Seminario

Seminario Geometría, Mecánica y Control

Ball on a Rotating Cup

Ponente:  Nicola Sansonetto (University of Verona)
Fecha:  viernes 01 de octubre de 2021 - 15:30
Lugar:  Online - us06web.zoom.us/j/7555463367 (ID: 755 546 3367)

Resumen:

In this seminar I will introduce and study the class of nonholonomic mechanical systems formed by a heavy symmetric ball that rolls without sliding on a surface of revolution, which is either at rest or rotates about its (vertical) figure axis with uniform angular velocity Ω.
I will show that the reduced system is Hamiltonizable even if Ω is not vanishing and, exploiting the recently introduced ‘moving energy’, we give sufficient conditions on the profile of the surface that ensure the periodicity of the reduced dynamics and hence the quasi-periodicity of the unreduced dynamics on tori of dimension up to three.

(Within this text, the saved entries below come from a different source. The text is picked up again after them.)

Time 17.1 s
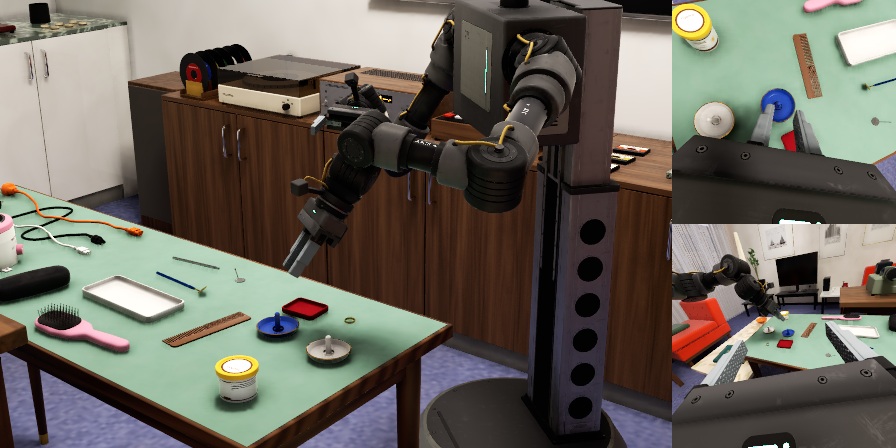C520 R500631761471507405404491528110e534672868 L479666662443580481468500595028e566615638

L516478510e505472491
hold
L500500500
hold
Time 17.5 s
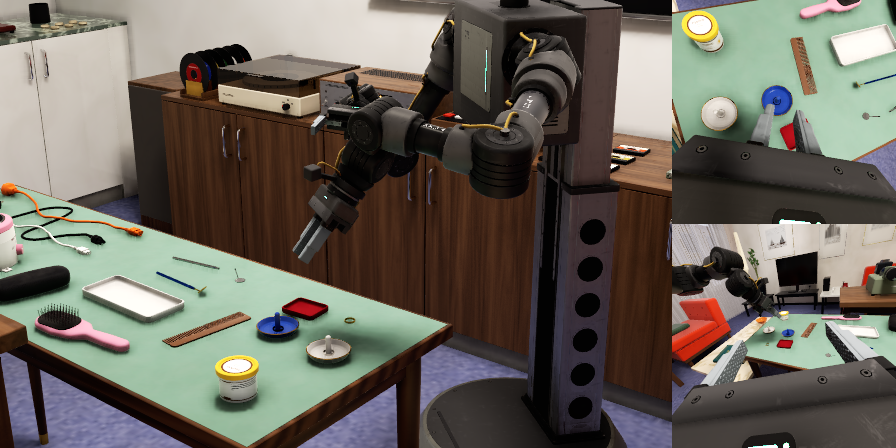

Furthermore, we determine all the equilibria of the reduced system, which are classified in three distinct families, and determine their stability properties.

The seminar is based on the collaboration with F. Fasso` and M. Dalla Via 
"On the dynamics of a heavy symmetric ball that rolls without sliding on a uniformly rotating surface of revolution” 
Preprint https://arxiv.org/abs/2109.00236